Você está na página 1de 6

A.

PEMBINAAN KELUARGA SEJAHTERA DALAM ASPEK PENDIDIKAN, SOSIAL, BUDAYA, DAN EKONOMI Pembangunan keluarga sejahtera diarahkan kepada terwujudnya kehidupan keluarga sebagai wahana persemaian nilai-nilai agama dan nilai-nilai luhur budaya bangsa guna meningkatkan kesejahteraan keluarga dan membina ketahanan keluarga agar mampu mendukung kegiatan pembangunan. Perlu ditumbuh-kembangkan kesadaran masyarakat akan pentingnya norma keluarga kecil bahagia dan sejahtera yang dilandasi oleh rasa tanggung jawab, kesukarelaan, nilai-nilai agama, dan nilai-nilai luhur budaya bangsa. Gerakan keluarga berencana nasional sebagai salah satu kegiatan pokok dalam upaya mencapai keluarga sejahtera diarahkan untuk mengendalikan laju pertumbuhan penduduk dengan cara penurunan angka kelahiran untuk mencapai keseimbangan antara pertumbuhan penduduk dan pertumbuhan ekonomi sehingga terwujud peningkatan kesejahteraan keluarga.
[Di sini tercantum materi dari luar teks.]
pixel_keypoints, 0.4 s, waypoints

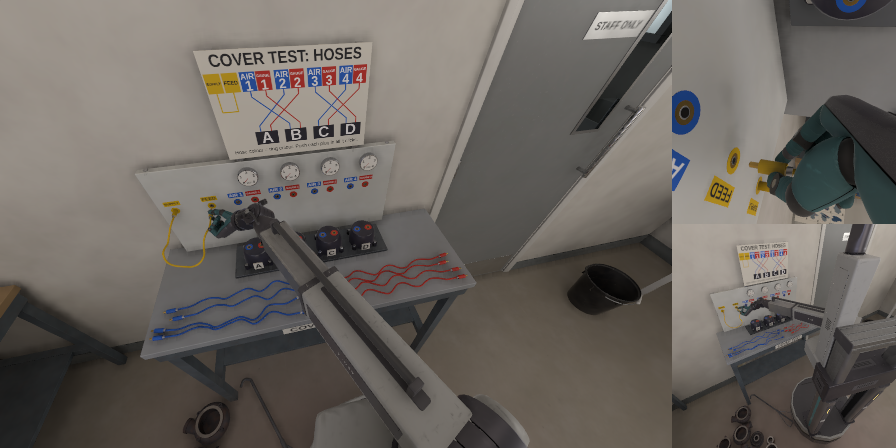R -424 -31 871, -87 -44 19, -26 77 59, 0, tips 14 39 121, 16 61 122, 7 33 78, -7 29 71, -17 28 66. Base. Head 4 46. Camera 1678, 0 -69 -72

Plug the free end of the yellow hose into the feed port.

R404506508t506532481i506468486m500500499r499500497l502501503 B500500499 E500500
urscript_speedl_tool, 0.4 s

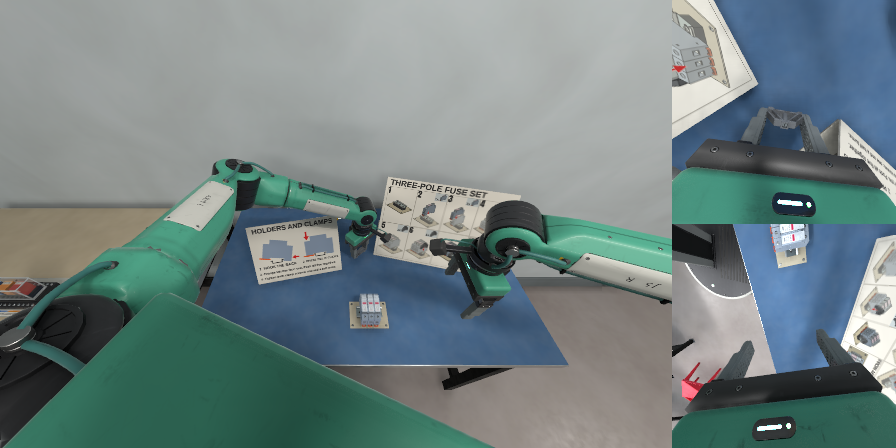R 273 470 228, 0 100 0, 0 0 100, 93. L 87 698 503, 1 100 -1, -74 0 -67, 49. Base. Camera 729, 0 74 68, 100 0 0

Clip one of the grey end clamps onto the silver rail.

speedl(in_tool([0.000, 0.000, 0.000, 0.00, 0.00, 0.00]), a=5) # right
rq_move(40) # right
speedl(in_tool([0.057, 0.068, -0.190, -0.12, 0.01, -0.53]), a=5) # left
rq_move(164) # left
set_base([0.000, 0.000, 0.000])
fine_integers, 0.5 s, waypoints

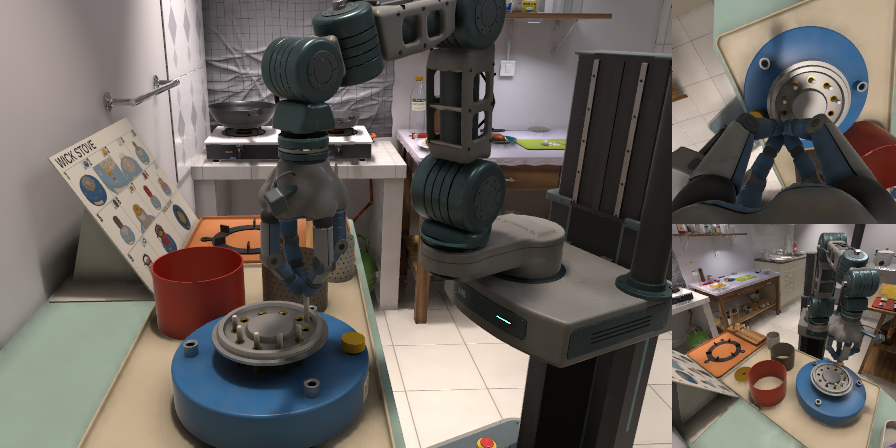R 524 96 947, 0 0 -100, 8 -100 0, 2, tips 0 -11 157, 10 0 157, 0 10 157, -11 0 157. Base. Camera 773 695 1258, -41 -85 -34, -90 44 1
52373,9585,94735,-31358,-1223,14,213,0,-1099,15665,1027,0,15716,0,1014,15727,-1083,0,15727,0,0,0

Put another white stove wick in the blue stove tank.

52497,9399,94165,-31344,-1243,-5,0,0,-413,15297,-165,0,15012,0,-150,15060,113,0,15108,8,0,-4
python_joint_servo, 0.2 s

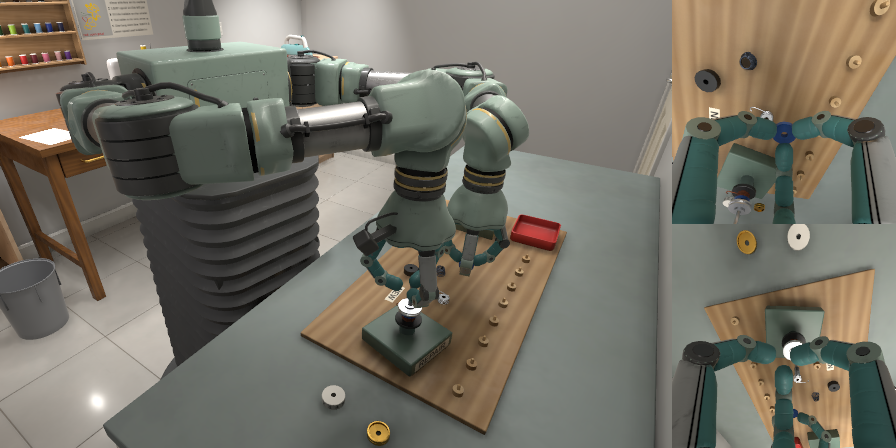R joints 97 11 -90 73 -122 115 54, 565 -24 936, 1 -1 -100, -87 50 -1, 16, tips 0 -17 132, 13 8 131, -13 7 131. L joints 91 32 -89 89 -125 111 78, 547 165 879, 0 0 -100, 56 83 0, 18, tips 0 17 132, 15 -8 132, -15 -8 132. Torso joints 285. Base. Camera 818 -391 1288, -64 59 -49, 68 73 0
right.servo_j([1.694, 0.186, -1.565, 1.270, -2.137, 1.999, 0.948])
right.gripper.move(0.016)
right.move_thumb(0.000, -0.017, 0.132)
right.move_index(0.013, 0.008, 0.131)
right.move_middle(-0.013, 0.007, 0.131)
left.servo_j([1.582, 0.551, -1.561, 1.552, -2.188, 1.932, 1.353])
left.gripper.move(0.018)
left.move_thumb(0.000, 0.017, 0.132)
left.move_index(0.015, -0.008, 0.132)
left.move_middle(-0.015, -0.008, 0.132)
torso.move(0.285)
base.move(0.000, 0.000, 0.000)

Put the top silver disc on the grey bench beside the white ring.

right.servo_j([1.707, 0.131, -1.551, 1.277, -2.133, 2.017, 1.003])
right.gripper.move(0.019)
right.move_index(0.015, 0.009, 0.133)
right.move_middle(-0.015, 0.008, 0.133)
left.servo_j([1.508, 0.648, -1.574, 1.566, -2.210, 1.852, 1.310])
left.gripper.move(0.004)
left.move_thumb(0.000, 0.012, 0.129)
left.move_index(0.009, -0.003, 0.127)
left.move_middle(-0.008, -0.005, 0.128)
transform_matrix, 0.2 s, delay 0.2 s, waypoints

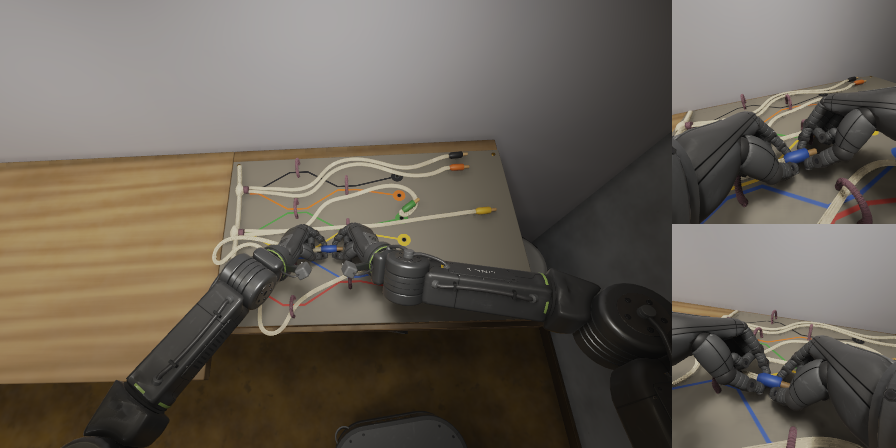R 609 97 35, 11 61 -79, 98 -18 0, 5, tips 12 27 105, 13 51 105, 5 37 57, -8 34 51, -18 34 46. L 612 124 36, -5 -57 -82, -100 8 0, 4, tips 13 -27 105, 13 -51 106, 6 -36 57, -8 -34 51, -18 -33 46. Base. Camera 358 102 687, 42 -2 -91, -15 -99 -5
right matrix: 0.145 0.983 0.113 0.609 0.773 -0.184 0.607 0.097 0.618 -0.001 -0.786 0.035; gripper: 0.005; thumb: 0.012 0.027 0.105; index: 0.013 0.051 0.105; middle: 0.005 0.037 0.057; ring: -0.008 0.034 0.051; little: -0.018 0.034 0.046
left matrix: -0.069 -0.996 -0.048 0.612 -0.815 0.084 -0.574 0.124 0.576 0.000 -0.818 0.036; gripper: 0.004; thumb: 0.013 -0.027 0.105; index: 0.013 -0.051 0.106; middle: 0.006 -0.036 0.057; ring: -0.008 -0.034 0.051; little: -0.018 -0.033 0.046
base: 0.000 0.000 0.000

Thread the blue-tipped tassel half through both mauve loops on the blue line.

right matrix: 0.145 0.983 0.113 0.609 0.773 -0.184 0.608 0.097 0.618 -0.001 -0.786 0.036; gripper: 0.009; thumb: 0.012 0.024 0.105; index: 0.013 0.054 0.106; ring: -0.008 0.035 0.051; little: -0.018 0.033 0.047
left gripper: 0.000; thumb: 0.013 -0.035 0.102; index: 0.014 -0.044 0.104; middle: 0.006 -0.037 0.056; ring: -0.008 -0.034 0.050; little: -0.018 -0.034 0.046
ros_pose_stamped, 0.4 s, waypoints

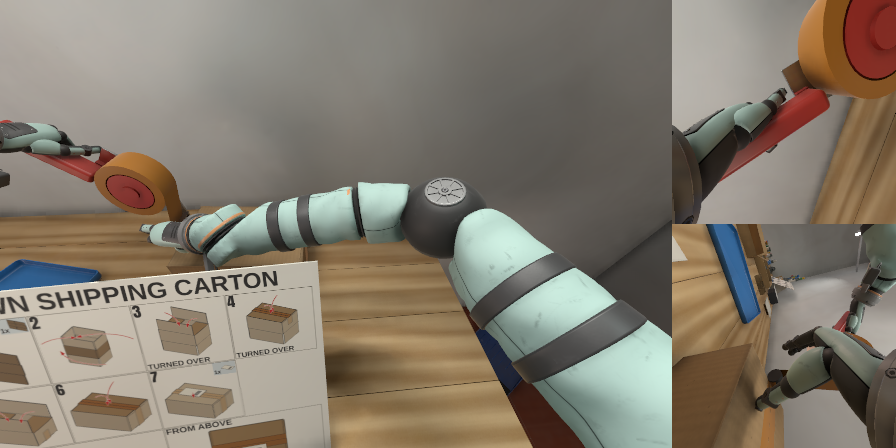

Gerakan keluarga berencana diupayakan agar makin membudaya dan makin mandiri melalui penyelenggaraan penyuluhan keluarga berencana, disertai dengan peningkatan kualitas dan kemudahan pelayanan dengan tetap memperhatikan kesehatan peserta keluarga berencana dan tidak bertentangan dengan nilai-nilai agama, moral, etik, dan sosial budaya masyarakat, sehingga norma keluarga kecil bahagia dan sejahtera dihayati dan dilaksanakan oleh semua lapisan masyarakat dengan penuh kesadaran dan bertanggung jawab. Peran serta pemuka agama, pemuka masyarakat, organisasi dan lembaga masyarakat lebih ditingkatkan melalui upaya penerangan, bimbingan, dan penyuluhan yang menjangkau seluruh lapisan masyarakat terutama generasi muda agar gerakan keluarga kecil bahagia dan sejahtera makin memasyarakat dan membudaya di seluruh tanah air.

ASPEK AGAMA Agama memiliki peran penting dalam membina keluarga sejahtera. Agama yang merupakan jawaban dan penyelesaian terhadap fungsi kehidupan manusia adalah ajaran atau system yang mengatur tata keimanan (kepercayaan) dan peribadatan kepada Tuhan Yang Maha Esa serta tata kaidah yang berhubungan dengan pergaulan manusia dan manusia serta lingkungannya. Oleh karena itu, sebuah keluarga haruslah memiliki dan berpegang pada suatu agama yang diyakininya agar pembinaan keluarga sejahtera dapat terwujud sejalan dengan apa yang diajarkan oleh agama. Dalam Islam terdapat konsep keluarga sakinah yakni keluarga yang tenteram di mana suami-istri dituntut menciptakan kehidupan rumah tangga yang harmoni antara kebutuhan fisik dan psikis. Yang dimaksud psikis adalah menjadikan keluarga sebagai basis pendidikan sekaligus penghayatan agama anggota keluarga. Kesakinahan merupakan kebutuhan setiap manusia. Karena keluarga sakinah yang berarti: keluarga yang terbentuk dari pasangan suami istri yang diawali dengan memilih pasangan yang baik, kemudian menerapkan nilai-nilai Islam dalam melakukan hak dan kewajiban rumah tangga serta mendidik anak dalam suasana mawaddah warahmah.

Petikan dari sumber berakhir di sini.